During the first half of 2006, the Mexican securitization market justified the confidence it has inspired among emerging market players. While it took a couple of months to get started, Mexico's domestic ABS and MBS arenas cranked out Ps30.5 billion ($2.8 billion) from a total of 16 issuers (see table, p.25). The presidential elections of July 2 closed the window of issuance only for the longest-term deals and only a couple of weeks prior to the ballot. In fact, the week leading up the vote, three deals came out for the local currency equivalent of $532 million.
A total of 12 investment banks and financial consultancies led transactions in the period from January through June. Foreign arrangers kept busy, with names like HSBC, BBVA Bancomer, Citigroup unit Acciones y Valores, and Credit Suisse bringing deals.

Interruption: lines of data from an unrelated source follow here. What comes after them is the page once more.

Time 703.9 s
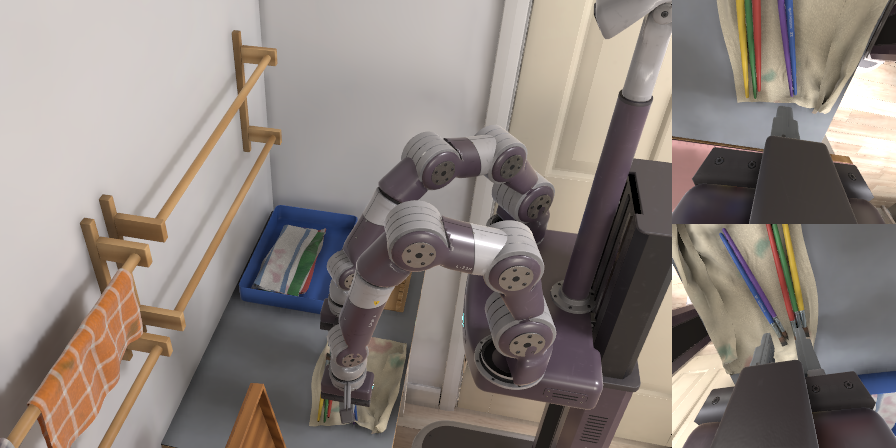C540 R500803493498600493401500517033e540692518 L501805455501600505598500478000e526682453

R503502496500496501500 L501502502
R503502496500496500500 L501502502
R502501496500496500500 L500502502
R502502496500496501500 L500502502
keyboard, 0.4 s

Among the period's more noteworthy events, on March 22, sole lead Acciones y Valores closed a Ps2.2 billion, five-year transaction backed by a dollar denominated cross-border bond issued by the government of Mexico and maturing in 2011. The transaction was the first of its kind in Mexico and involved a currency hedge to mitigate the risk of transferring the dollar payments on the collateral into pesos. Local arranger Banorte followed up with a similar, but bulkier, two-tranche transaction on June 29. One tranche, totaling Ps3.8 billion piece, was backed in equal parts by Mexican bonds due 2009 and 2010, and the other tranche, for Ps1.1 billion, was backed by Mexican paper maturing in 2014.

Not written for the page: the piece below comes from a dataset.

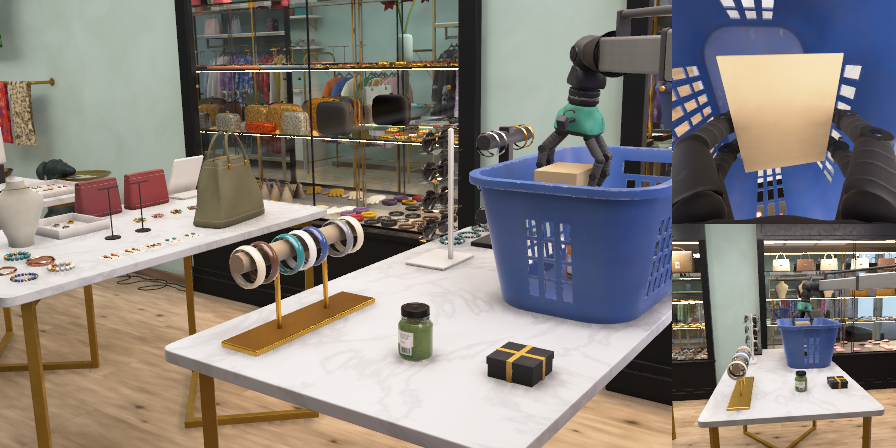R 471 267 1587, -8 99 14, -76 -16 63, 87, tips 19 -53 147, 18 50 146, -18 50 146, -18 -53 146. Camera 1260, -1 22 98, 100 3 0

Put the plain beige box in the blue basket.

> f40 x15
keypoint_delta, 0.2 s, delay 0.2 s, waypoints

Meanwhile, Unifin Arrendadora introduced the Mexican marketplace to another novel asset: car leases. The originator closed a Ps200 million, five-year deal via local brokerage IXE on May 24. More deals are likely, given that Unifin registered a Ps1bn shelf with regulators.
Likewise, car registration fees made their debut as an asset class in the first half of the year. The Instiuto de Control Vehicular del Estado de Nuevo Leon, an agency of the Nuevo Leon state government, tapped those fees in a 30-year transaction totaling 133 million inflation-indexed units ($44 million).
The steady drumbeat of business, particularly in the housing finance sector, keeps attracting arrangers. In the first half yet another foreign investment bank threw its hat into the peso ring, as Standard Bank made a local hire as part of a bid to enter the domestic arranging game.